Respect du secret médical pendant l'enquête
Les analyses techniques portent sur les logs et flux, pas sur le contenu clinique. L'avocat vous accompagne sans accéder aux dossiers patients eux-mêmes.
Cyber, pas RC professionnelle médicale
Le contrat couvre l'incident informatique : restauration, perte d'exploitation, RGPD, fraude. Il ne remplace pas votre RC pro, qui reste indispensable pour la faute médicale.
Questions fréquentes pour Cabinet médical
Et si je dois prévenir mes patients d'une fuite ?
Quand le risque pour les droits et libertés des personnes est élevé, l'article 34 du RGPD impose une information individuelle des personnes concernées, c'est fréquemment le cas pour des données de santé. L'avocat mobilisé via l'assistance 24/7 rédige les courriers, organise un call center pour répondre aux questions, et déclenche l'identity monitoring (jusqu'à 12 mois) si pertinent. L'objectif est de gérer cette étape avec la même rigueur que vous appliquez à une annonce difficile : structurée, sans cacher l'incident.
Le secret médical est-il compatible avec une enquête sinistre ?
Oui. L'expert IT mobilisé via Inqase travaille sur les logs, les flux réseau et les fichiers techniques, pas sur le contenu clinique des dossiers patients. L'avocat vous assiste sur la procédure RGPD et déontologique sans avoir besoin d'accéder lui-même aux données médicales. Si une consultation technique de données médicales s'avère strictement indispensable, elle est encadrée et tracée. L'Ordre des médecins peut être informé de la démarche.

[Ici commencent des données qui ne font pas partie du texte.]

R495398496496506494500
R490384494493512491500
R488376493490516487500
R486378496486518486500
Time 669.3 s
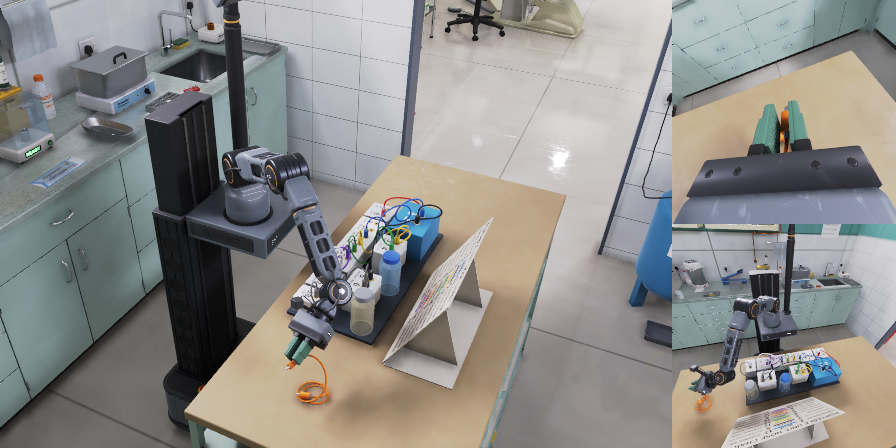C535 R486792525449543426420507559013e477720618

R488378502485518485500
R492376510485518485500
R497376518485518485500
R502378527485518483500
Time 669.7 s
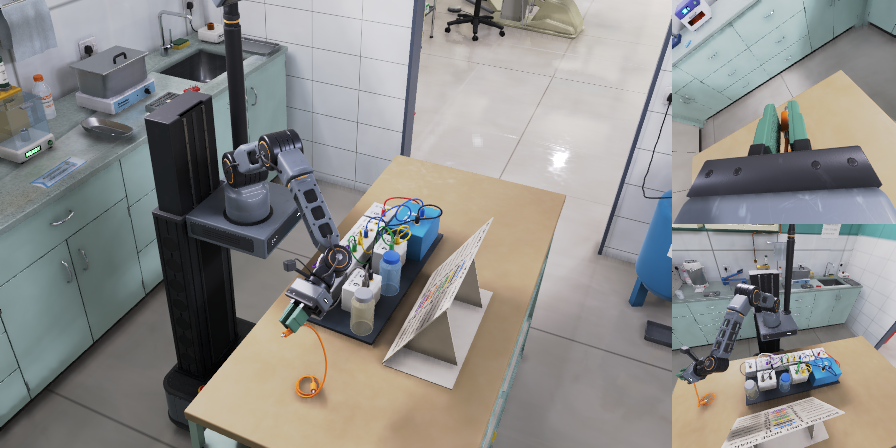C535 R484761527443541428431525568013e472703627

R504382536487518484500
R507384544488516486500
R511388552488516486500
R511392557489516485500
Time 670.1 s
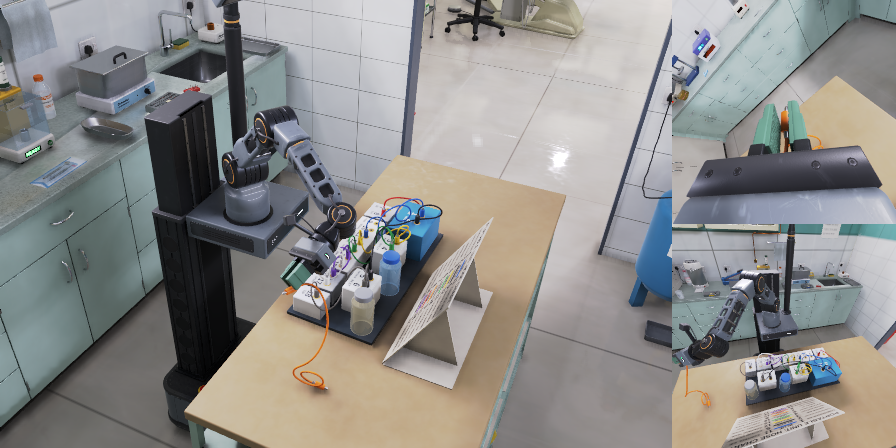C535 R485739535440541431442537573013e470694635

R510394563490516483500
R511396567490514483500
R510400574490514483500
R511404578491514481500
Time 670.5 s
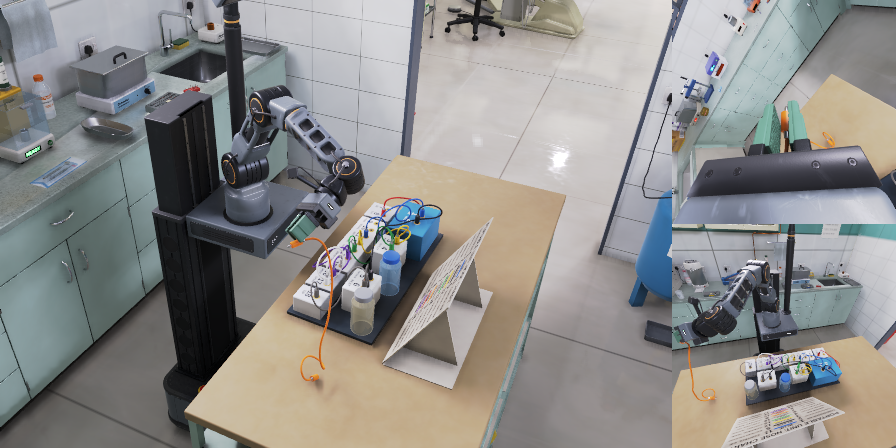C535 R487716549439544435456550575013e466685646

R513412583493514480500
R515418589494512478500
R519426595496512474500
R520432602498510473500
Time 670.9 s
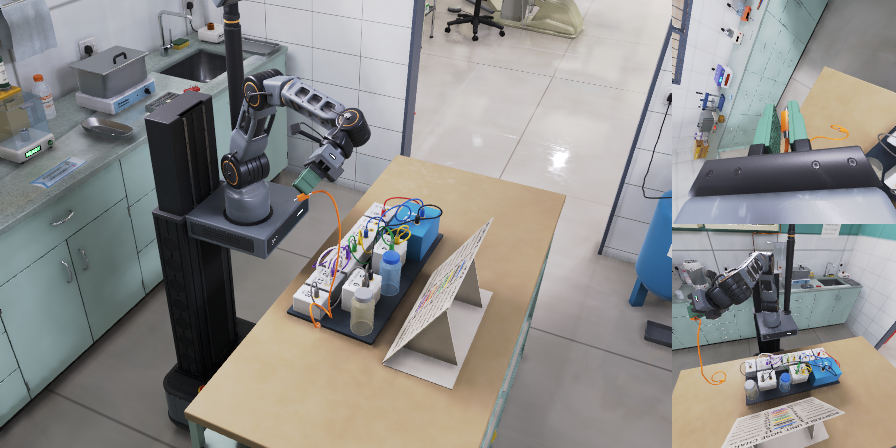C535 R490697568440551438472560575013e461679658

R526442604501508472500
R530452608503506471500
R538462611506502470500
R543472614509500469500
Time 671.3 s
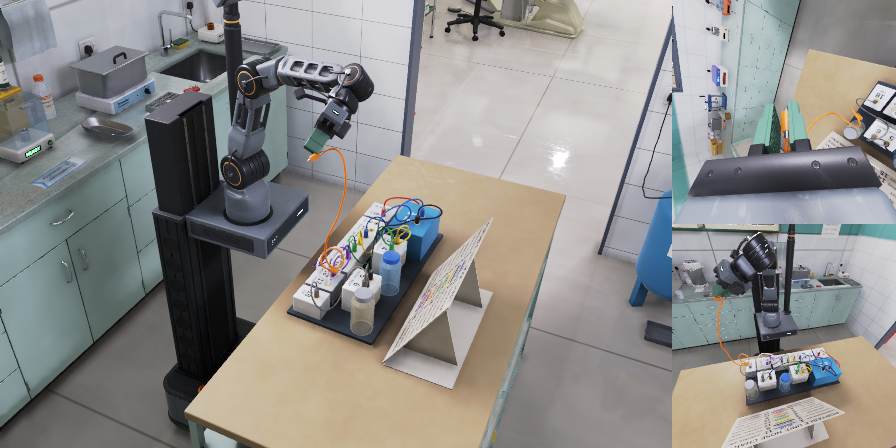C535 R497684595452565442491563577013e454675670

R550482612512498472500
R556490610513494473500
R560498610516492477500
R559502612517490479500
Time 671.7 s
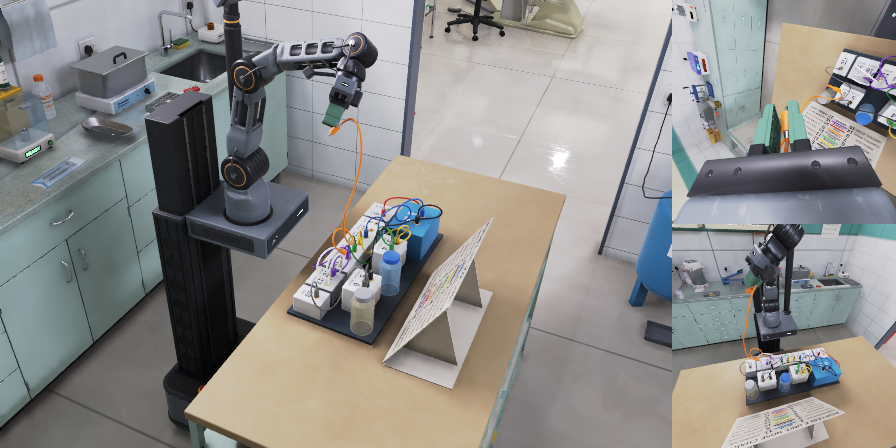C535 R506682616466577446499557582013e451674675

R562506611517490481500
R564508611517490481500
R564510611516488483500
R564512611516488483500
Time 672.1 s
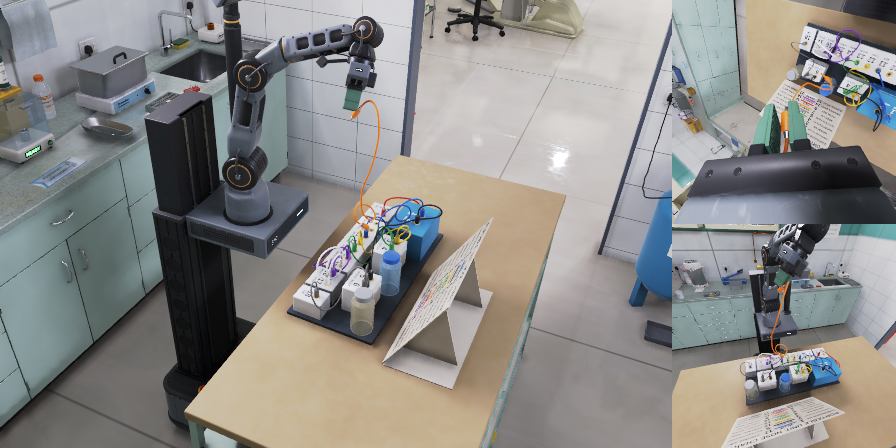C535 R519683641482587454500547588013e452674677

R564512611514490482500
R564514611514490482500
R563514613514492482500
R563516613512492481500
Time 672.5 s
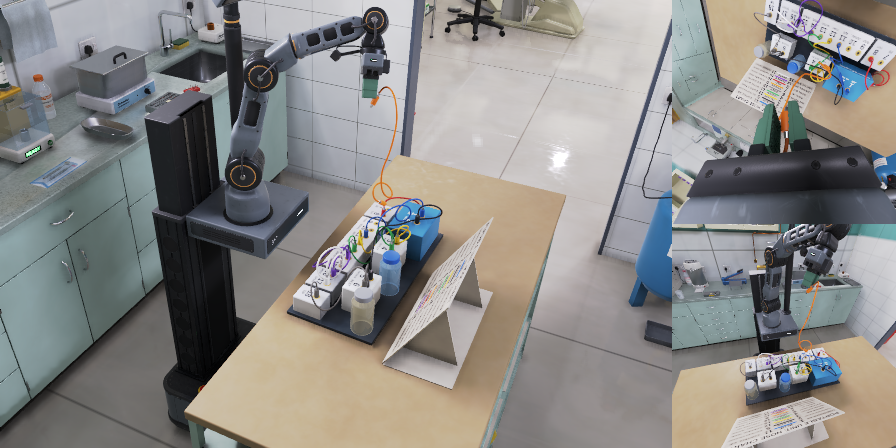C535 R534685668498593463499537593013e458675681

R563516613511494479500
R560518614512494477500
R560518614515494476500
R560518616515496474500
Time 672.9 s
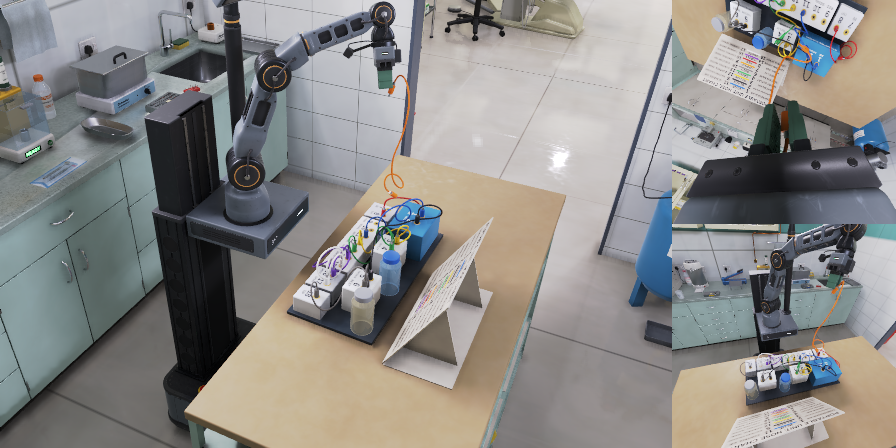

Ma RC professionnelle médicale ne couvre-t-elle pas déjà la cyber ?
Non, et c'est une confusion fréquente. La RC professionnelle médicale couvre les dommages causés à un patient par une faute médicale, diagnostic, geste, prescription. L'assurance cyber couvre l'incident informatique lui-même : restauration des systèmes, perte d'exploitation sur base de la marge brute, notification RGPD, défense face à l'APD, gestion de crise. Les deux contrats se complètent, ils ne se remplacent pas. Inqase ne remplace pas votre RC pro.
Combien ça coûte pour un médecin solo ?
Pour un médecin libéral en pratique solo en Belgique, le tarif dépend du chiffre d'affaires, du volume de patients actifs, du logiciel métier utilisé et des mesures de sécurité déjà en place (MFA sur eHealth, sauvegardes testées). Inqase fournit un devis personnalisé sous 24 à 48 heures après un échange court : pas de questionnaire fleuve, pas d'audit invasif.